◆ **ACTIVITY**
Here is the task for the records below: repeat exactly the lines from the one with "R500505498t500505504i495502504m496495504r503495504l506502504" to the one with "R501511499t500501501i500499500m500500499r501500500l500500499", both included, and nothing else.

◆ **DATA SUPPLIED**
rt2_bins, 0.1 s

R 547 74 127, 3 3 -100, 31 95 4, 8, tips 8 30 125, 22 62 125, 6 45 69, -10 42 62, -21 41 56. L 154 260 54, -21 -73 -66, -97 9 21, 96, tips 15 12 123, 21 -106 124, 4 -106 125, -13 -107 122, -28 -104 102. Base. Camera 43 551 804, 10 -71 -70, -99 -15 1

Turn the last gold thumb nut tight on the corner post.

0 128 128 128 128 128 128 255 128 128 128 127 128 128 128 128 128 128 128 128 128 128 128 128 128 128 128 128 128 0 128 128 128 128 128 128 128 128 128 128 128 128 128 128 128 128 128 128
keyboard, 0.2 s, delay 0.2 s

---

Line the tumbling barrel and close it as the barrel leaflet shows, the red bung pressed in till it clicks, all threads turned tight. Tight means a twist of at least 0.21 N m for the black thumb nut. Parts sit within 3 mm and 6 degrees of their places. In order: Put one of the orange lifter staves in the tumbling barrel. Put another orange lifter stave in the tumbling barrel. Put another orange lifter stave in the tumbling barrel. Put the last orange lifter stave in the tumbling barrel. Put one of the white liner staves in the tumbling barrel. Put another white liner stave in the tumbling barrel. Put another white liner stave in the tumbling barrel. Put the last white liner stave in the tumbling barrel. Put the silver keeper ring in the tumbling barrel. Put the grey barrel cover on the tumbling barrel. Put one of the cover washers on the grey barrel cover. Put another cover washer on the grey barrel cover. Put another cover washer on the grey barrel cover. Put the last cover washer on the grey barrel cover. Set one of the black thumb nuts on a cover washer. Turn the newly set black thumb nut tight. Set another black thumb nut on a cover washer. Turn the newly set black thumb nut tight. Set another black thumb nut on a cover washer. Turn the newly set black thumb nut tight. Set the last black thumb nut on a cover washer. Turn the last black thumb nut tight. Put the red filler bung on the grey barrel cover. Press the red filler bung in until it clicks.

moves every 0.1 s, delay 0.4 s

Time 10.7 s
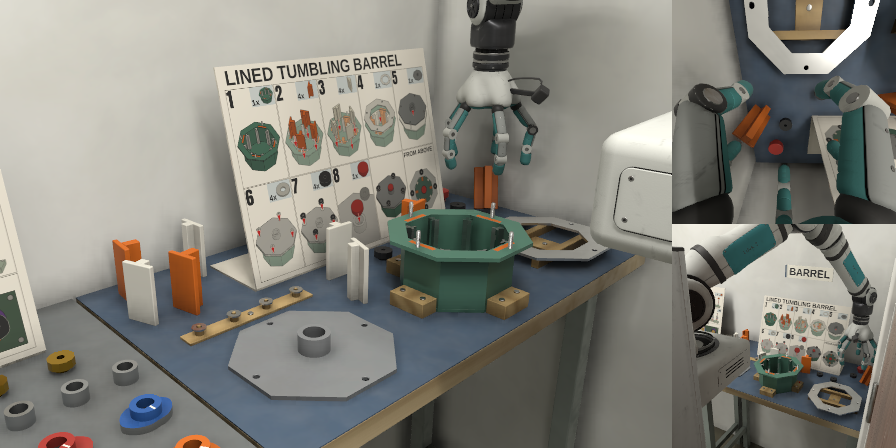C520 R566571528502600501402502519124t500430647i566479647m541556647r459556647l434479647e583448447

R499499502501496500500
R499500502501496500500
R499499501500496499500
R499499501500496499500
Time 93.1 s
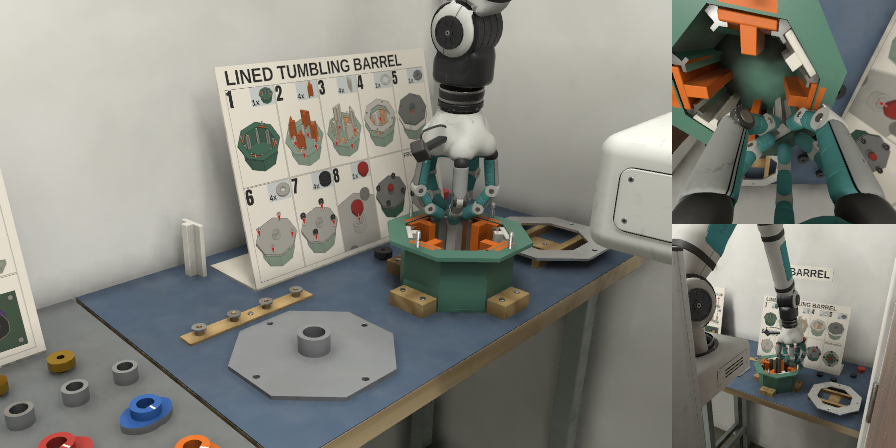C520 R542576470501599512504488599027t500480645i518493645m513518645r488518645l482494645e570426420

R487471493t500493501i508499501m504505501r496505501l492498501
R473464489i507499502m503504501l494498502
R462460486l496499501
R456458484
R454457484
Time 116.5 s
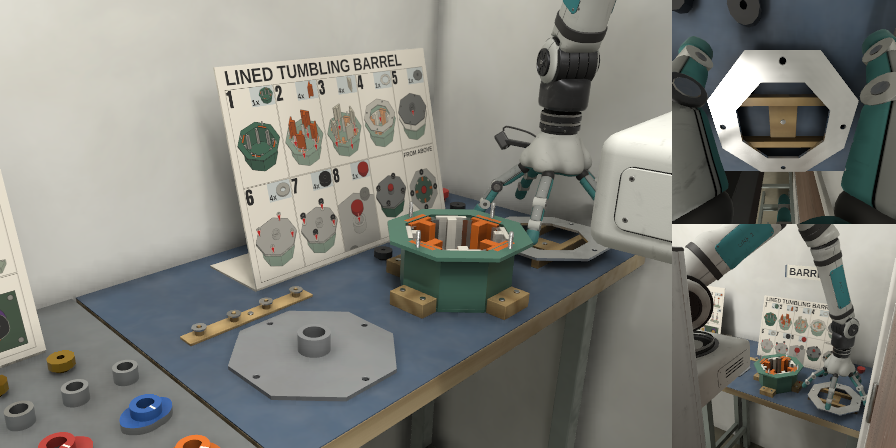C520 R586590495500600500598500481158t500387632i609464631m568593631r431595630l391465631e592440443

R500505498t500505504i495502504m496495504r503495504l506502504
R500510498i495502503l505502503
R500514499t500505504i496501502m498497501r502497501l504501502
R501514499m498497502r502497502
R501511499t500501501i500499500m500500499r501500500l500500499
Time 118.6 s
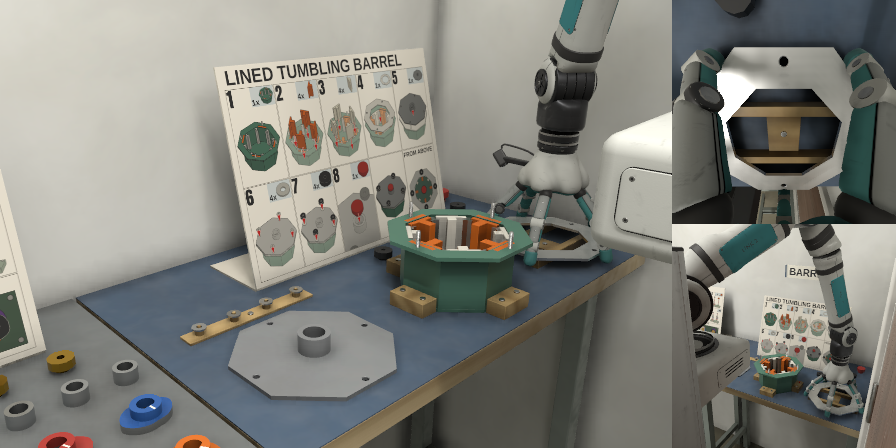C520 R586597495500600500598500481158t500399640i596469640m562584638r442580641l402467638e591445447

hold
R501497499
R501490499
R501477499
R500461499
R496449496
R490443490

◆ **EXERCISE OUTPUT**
R500505498t500505504i495502504m496495504r503495504l506502504
R500510498i495502503l505502503
R500514499t500505504i496501502m498497501r502497501l504501502
R501514499m498497502r502497502
R501511499t500501501i500499500m500500499r501500500l500500499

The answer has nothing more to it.